An alternative to the sparse arrays is to specify the variables in the extras attribute. If possible, this adds the metadata to the netCDF file as an extra co-ordinate, which uses one of the dimensions as it’s co-ordinate. If using one of the dimensions as a co-ordinate would not specify the metadata uniquely, we add the extra as an additional co-ordinate, which itself has co-ordinates of _id. This _id co-ordinate provides a unique mapping between the extra metadata and the timeseries.

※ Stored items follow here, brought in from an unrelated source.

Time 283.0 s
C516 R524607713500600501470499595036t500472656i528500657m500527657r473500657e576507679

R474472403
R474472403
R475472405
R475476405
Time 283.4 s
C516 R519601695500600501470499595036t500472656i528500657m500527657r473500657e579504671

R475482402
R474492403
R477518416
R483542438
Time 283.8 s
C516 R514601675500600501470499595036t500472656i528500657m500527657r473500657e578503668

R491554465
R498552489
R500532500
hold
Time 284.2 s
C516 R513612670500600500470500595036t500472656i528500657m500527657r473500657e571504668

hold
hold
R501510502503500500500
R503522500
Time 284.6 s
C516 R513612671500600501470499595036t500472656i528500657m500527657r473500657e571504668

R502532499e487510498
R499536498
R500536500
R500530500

for sce_run in large_run.groupby("scenario"):
    sce = sce_run.get_unique_meta("scenario", True)
    sce_run.to_nc(
        OUTPUT_DIR / f"out-{sce}-extras.nc",
        dimensions=["run_id"],
        extras=["paraset_id"],
    )
/home/docs/checkouts/readthedocs.org/user_builds/scmdata/checkouts/stable/src/scmdata/_xarray.py:201: FutureWarning: Series.__getitem__ treating keys as positions is deprecated. In a future version, integer keys will always be treated as labels (consistent with DataFrame behavior). To access a value by position, use `ser.iloc[pos]`
  max_count = checker.groupby(col2).count().max()[0]
/home/docs/checkouts/readthedocs.org/user_builds/scmdata/checkouts/stable/src/scmdata/_xarray.py:236: FutureWarning: The previous implementation of stack is deprecated and will be removed in a future version of pandas. See the What's New notes for pandas 2.1.0 for details. Specify future_stack=True to adopt the new implementation and silence this warning.
  else timeseries.T.stack(dimensions)
/home/docs/checkouts/readthedocs.org/user_builds/scmdata/checkouts/stable/src/scmdata/_xarray.py:201: FutureWarning: Series.__getitem__ treating keys as positions is deprecated. In a future version, integer keys will always be treated as labels (consistent with DataFrame behavior). To access a value by position, use `ser.iloc[pos]`
  max_count = checker.groupby(col2).count().max()[0]
/home/docs/checkouts/readthedocs.org/user_builds/scmdata/checkouts/stable/src/scmdata/_xarray.py:236: FutureWarning: The previous implementation of stack is deprecated and will be removed in a future version of pandas. See the What's New notes for pandas 2.1.0 for details. Specify future_stack=True to adopt the new implementation and silence this warning.
  else timeseries.T.stack(dimensions)
/home/docs/checkouts/readthedocs.org/user_builds/scmdata/checkouts/stable/src/scmdata/_xarray.py:201: FutureWarning: Series.__getitem__ treating keys as positions is deprecated. In a future version, integer keys will always be treated as labels (consistent with DataFrame behavior). To access a value by position, use `ser.iloc[pos]`
  max_count = checker.groupby(col2).count().max()[0]
/home/docs/checkouts/readthedocs.org/user_builds/scmdata/checkouts/stable/src/scmdata/_xarray.py:236: FutureWarning: The previous implementation of stack is deprecated and will be removed in a future version of pandas. See the What's New notes for pandas 2.1.0 for details. Specify future_stack=True to adopt the new implementation and silence this warning.
  else timeseries.T.stack(dimensions)

paraset_id is uniquely defined by run_id so we don’t end up with an extra _id co-ordinate.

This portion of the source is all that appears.